FINDINGS: The literature review established a low risk for ipsilateral and contralateral breast cancer events in most older breast cancer survivors and summarized the benefits and harms associated with mammography. Draft mammography guidelines were iteratively evaluated by the expert panel and clinician focus groups, emphasizing a patient's risk for in-breast cancer events, age, life expectancy, and personal preferences. The final consensus guidelines recommend discontinuation of routine mammography for all breast cancer survivors when life expectancy is less than 5 years, including those with a history of high-risk cancers; consideration to discontinue mammography when life expectancy is 5 to 10 years; and continuation of mammography when life expectancy is more than 10 years. Individualized, shared decision-making is encouraged to optimally tailor recommendations after weighing the benefits and harms associated with surveillance mammography and patient preferences. The panel also recommends ongoing clinical breast examinations and diagnostic mammography to evaluate clinical findings and symptoms, with reassurance for patients that these practices will continue.

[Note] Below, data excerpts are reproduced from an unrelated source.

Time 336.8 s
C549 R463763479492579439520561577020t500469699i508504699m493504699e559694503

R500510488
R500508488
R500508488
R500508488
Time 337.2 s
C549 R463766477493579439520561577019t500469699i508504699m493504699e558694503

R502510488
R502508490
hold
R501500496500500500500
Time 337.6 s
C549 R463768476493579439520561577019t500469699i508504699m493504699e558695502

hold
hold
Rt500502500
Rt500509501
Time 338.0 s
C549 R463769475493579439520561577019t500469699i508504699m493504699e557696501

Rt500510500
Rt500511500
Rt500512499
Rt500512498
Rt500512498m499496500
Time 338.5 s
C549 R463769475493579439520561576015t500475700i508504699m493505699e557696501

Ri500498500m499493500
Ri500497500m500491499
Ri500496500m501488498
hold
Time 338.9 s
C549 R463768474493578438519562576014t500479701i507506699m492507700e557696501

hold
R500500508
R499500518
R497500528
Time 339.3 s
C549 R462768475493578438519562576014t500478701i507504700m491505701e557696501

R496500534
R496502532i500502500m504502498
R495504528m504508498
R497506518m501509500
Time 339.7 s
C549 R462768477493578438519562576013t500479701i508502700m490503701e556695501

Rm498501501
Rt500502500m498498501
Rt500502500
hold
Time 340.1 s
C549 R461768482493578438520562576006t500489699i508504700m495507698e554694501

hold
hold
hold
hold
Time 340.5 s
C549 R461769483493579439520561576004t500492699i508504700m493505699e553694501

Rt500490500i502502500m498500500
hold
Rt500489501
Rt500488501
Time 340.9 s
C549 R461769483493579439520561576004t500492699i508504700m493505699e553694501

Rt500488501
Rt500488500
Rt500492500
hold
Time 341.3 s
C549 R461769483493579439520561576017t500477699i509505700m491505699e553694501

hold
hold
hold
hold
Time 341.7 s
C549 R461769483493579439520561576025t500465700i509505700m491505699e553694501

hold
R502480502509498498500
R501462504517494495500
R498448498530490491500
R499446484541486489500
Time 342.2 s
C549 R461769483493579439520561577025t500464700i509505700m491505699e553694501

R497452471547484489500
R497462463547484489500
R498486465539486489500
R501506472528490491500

CONCLUSIONS AND RELEVANCE: It is anticipated that these expert guidelines will enhance clinical practice by providing a framework for individualized discussions, facilitating shared decision-making regarding surveillance mammography for breast cancer survivors 75 years or older.